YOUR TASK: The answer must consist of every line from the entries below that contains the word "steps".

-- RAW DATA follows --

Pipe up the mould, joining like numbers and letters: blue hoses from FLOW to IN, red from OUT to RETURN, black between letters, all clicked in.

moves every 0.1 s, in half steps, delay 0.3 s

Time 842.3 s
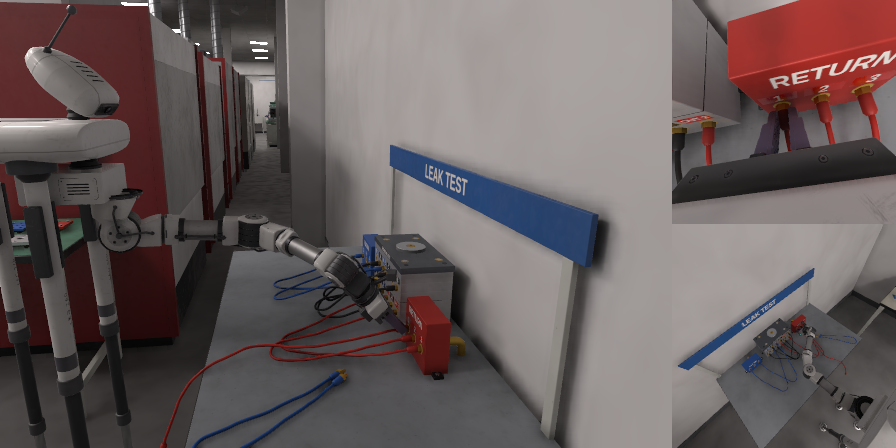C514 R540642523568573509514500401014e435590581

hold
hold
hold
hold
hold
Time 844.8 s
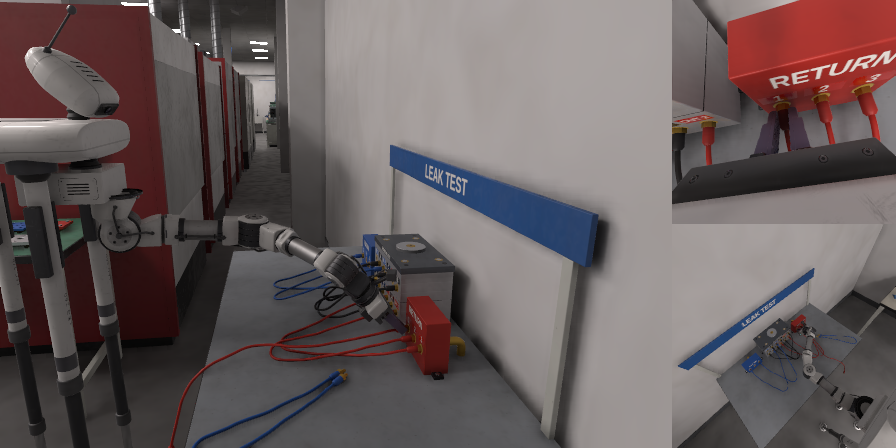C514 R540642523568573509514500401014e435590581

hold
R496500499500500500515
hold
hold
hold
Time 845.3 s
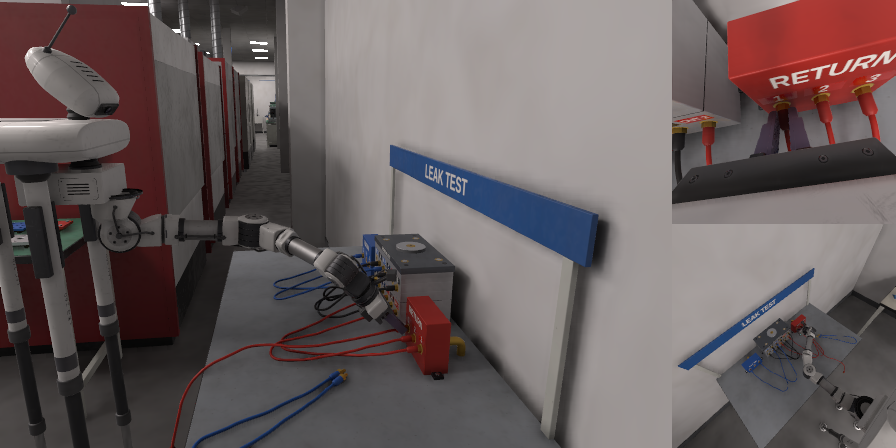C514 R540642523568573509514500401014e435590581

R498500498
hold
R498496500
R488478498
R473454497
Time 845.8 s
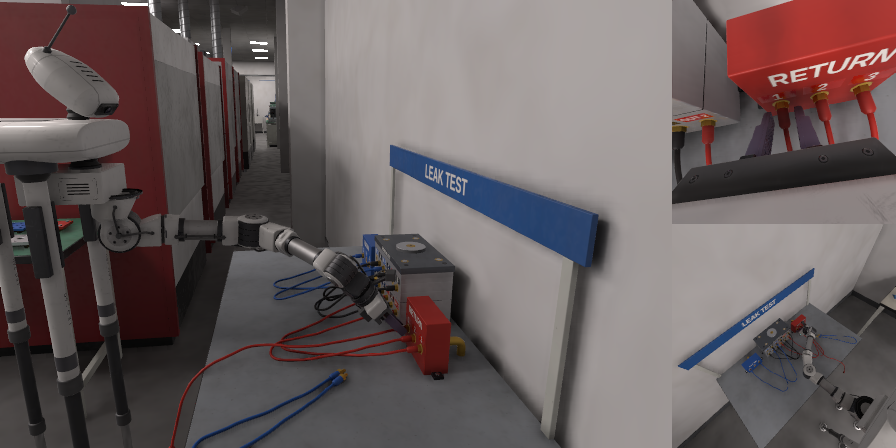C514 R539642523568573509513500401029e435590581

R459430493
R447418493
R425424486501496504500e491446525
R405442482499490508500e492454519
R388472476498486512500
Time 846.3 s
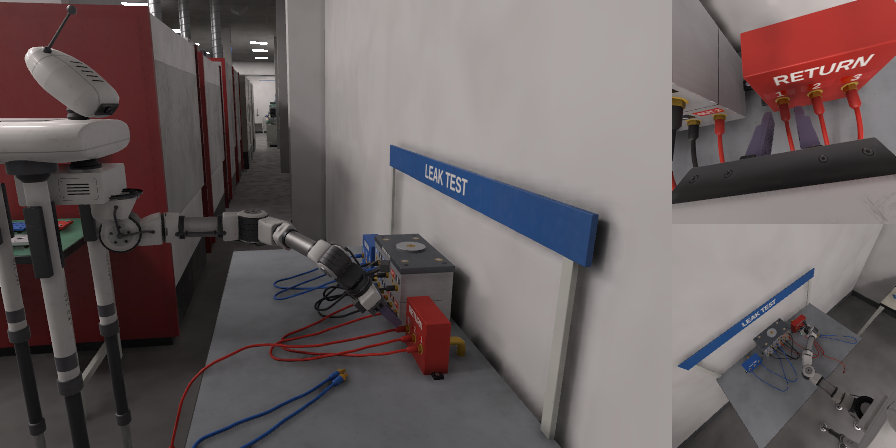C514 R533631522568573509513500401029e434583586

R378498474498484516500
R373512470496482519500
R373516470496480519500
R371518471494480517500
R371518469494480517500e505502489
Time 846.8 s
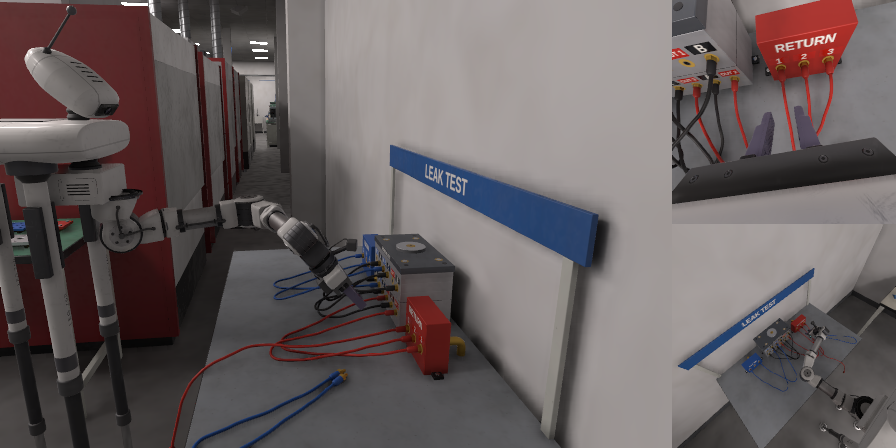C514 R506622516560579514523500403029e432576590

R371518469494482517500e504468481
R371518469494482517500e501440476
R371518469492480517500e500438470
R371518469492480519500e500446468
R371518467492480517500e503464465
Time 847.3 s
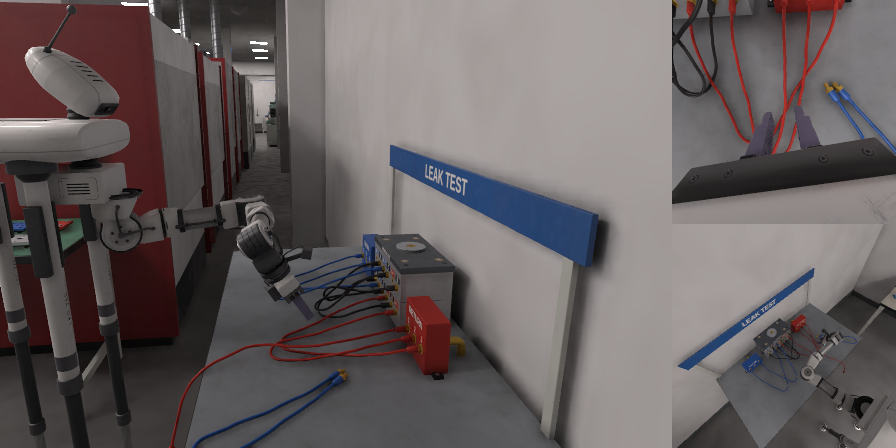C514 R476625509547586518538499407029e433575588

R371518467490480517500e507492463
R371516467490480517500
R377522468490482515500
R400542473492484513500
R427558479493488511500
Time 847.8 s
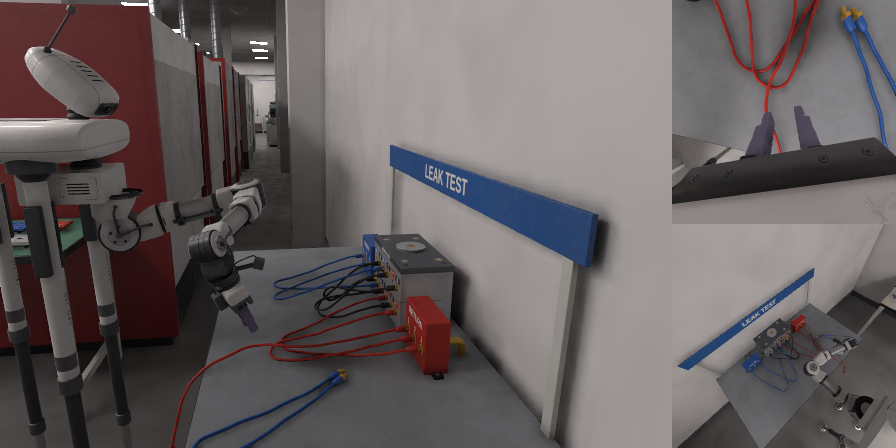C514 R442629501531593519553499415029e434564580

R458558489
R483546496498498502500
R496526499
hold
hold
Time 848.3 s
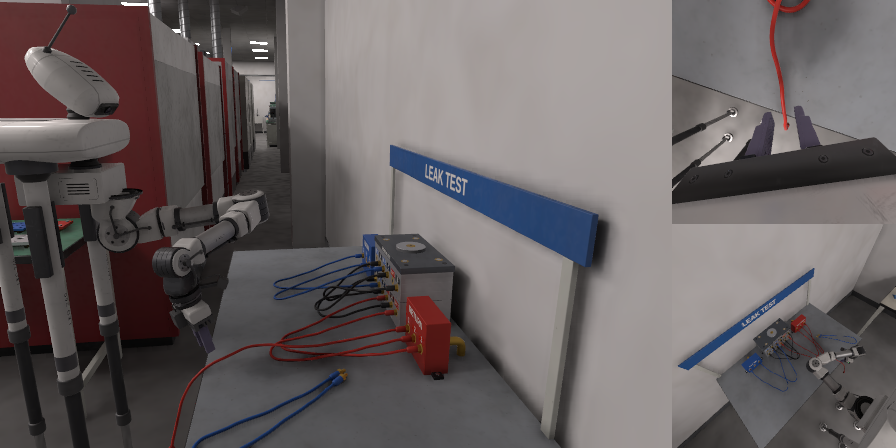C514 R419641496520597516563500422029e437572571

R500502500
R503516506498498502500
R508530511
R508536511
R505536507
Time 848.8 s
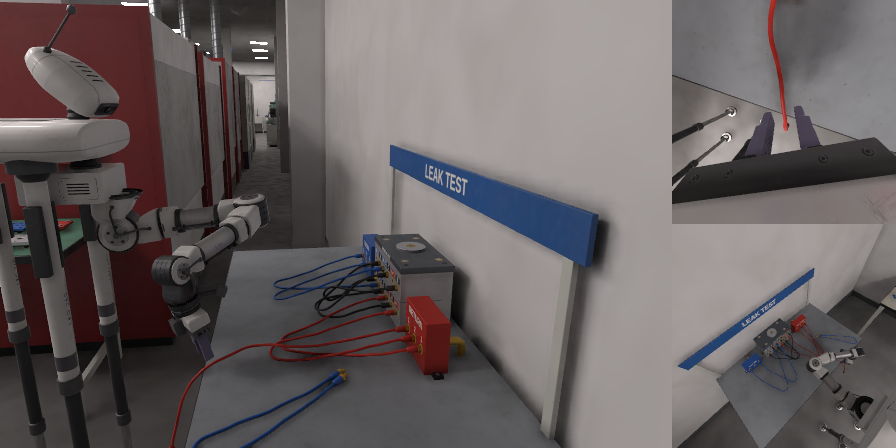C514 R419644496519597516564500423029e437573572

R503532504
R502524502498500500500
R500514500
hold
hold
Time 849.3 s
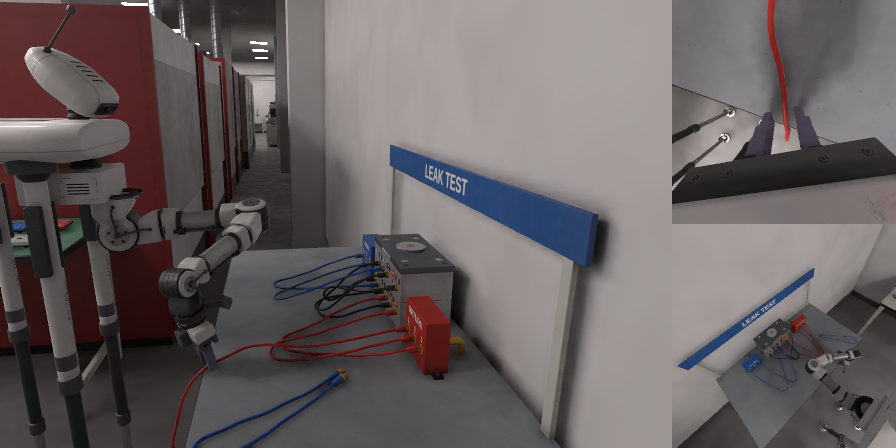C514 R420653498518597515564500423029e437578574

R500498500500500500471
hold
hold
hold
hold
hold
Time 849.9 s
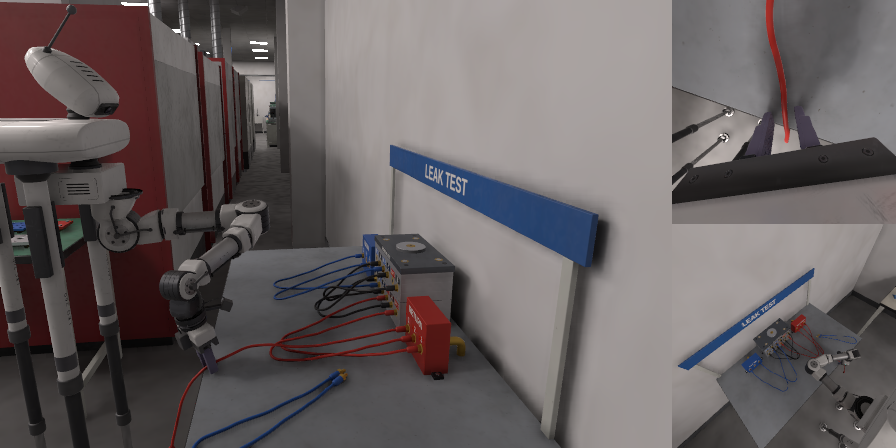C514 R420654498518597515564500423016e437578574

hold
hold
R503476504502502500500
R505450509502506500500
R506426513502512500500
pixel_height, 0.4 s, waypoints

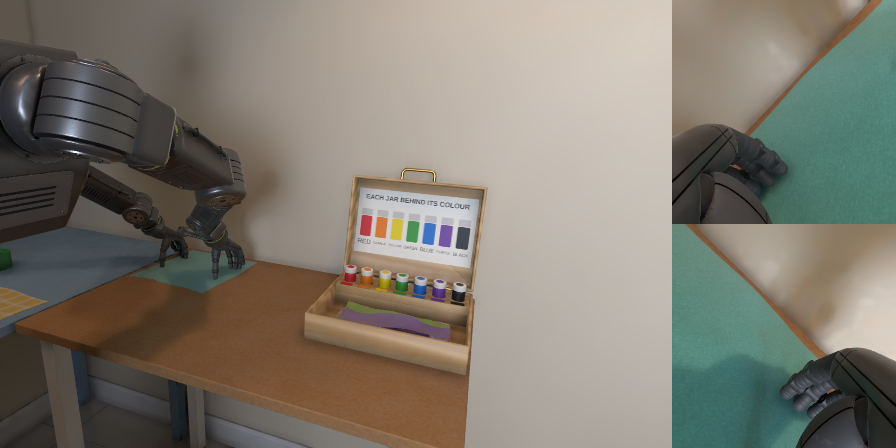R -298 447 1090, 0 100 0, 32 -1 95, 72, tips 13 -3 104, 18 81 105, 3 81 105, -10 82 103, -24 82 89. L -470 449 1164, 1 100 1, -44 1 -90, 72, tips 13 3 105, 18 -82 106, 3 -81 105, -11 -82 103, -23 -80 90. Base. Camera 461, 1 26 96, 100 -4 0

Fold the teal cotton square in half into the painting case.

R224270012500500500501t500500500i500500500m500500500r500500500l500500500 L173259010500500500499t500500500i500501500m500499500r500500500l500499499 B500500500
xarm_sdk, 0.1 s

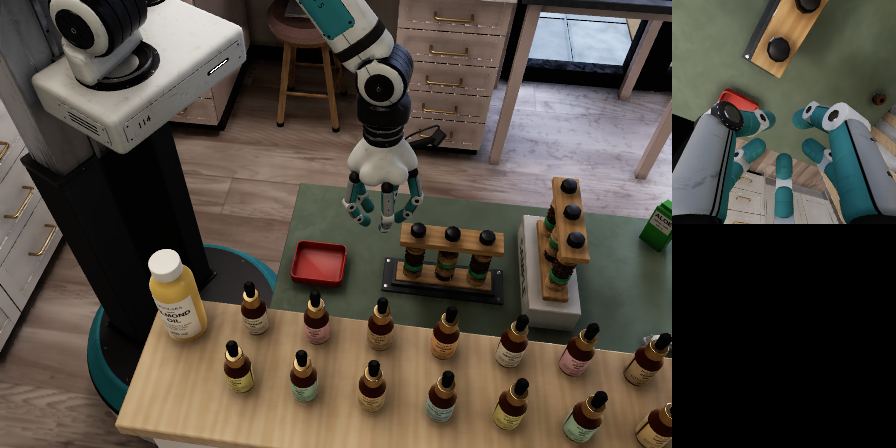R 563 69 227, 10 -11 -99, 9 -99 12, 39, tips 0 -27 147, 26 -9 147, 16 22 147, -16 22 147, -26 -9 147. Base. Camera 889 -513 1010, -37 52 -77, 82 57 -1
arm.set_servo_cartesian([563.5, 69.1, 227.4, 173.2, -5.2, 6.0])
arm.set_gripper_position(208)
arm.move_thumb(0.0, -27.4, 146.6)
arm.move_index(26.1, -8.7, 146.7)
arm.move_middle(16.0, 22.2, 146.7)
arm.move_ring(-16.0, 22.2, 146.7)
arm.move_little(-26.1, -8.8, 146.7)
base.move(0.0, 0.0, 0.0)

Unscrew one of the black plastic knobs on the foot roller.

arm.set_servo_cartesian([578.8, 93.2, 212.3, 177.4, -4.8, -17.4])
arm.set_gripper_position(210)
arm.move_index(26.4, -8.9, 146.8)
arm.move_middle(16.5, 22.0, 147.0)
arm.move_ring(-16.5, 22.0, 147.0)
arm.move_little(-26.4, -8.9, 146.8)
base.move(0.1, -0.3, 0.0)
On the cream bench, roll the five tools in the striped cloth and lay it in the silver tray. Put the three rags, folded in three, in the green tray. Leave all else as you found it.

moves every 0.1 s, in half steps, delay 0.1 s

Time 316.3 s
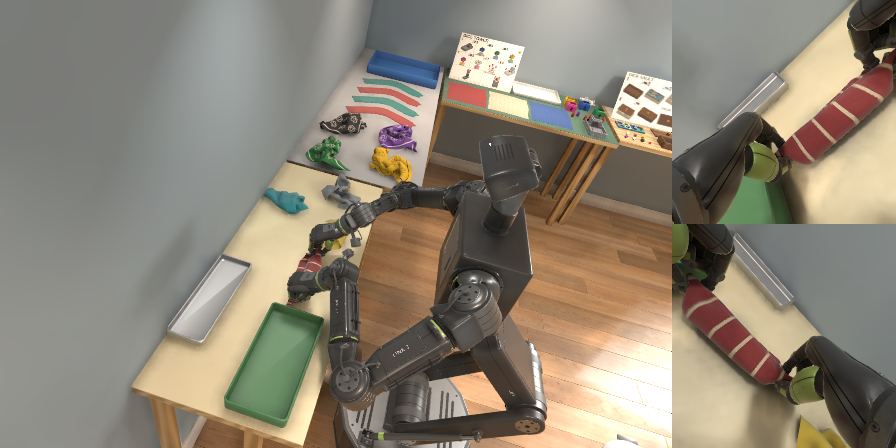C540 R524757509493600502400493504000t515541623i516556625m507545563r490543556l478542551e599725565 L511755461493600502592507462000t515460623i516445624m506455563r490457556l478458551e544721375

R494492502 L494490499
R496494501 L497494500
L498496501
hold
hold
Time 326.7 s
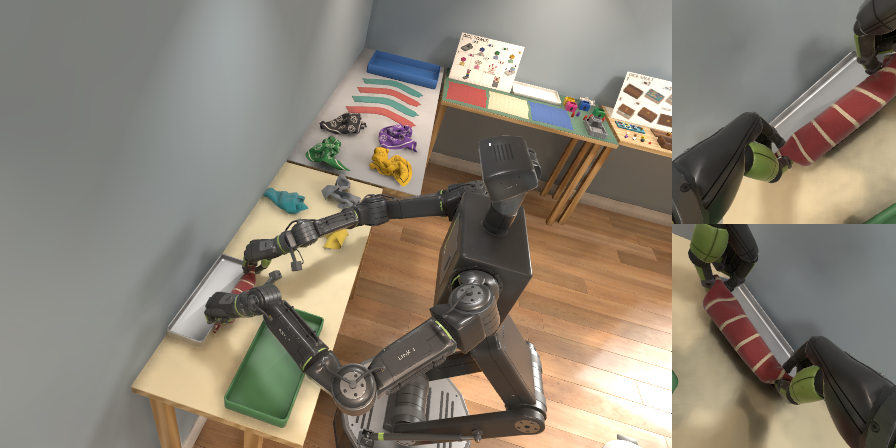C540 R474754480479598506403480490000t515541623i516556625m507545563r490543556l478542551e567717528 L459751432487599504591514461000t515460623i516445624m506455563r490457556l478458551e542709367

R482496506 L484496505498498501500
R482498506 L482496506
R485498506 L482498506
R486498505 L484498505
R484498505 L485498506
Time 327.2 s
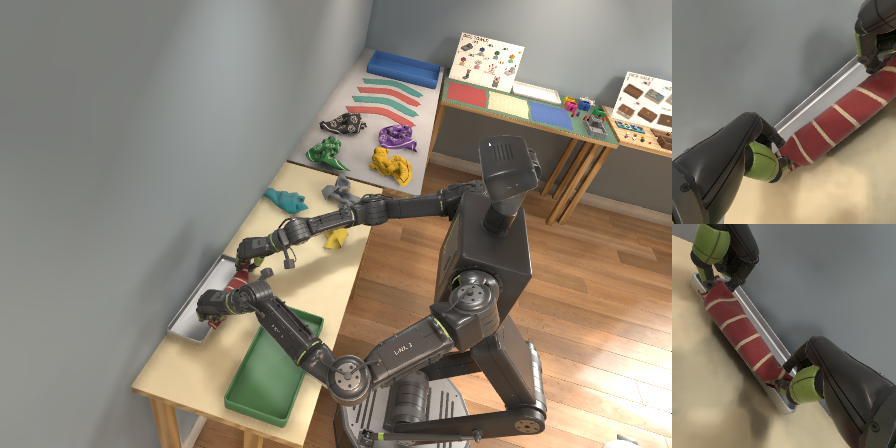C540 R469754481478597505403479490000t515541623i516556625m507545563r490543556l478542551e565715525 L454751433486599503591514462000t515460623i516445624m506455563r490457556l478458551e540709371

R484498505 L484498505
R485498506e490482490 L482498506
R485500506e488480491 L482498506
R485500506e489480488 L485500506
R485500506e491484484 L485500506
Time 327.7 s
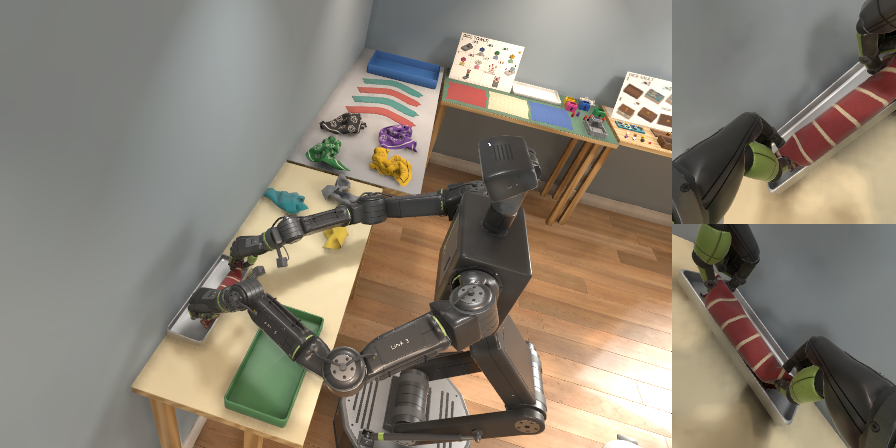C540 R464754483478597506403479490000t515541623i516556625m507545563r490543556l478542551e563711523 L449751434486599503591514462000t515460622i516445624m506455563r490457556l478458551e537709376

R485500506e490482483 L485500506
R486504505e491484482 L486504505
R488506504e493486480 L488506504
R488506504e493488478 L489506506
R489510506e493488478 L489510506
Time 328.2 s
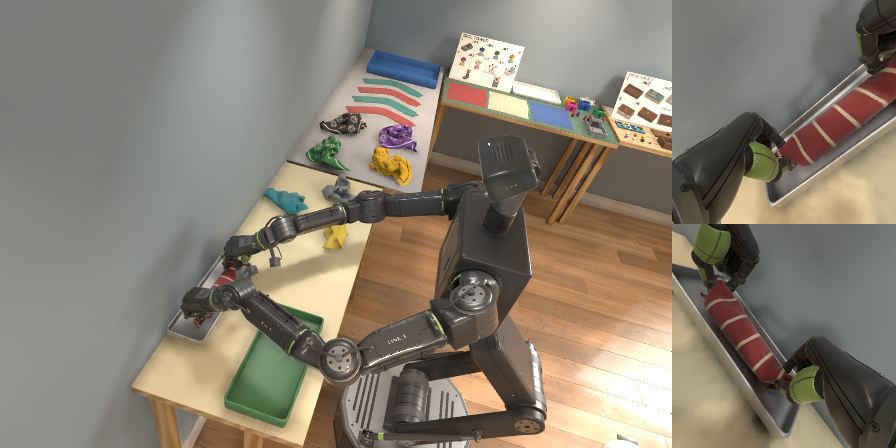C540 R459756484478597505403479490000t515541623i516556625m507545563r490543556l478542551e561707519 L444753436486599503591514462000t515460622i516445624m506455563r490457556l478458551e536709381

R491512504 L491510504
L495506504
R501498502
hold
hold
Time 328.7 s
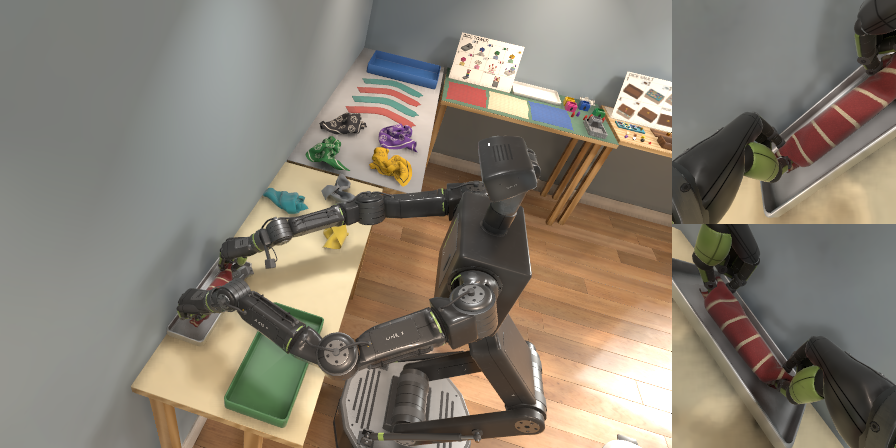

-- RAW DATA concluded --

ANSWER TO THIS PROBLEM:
moves every 0.1 s, in half steps, delay 0.3 s
moves every 0.1 s, in half steps, delay 0.1 s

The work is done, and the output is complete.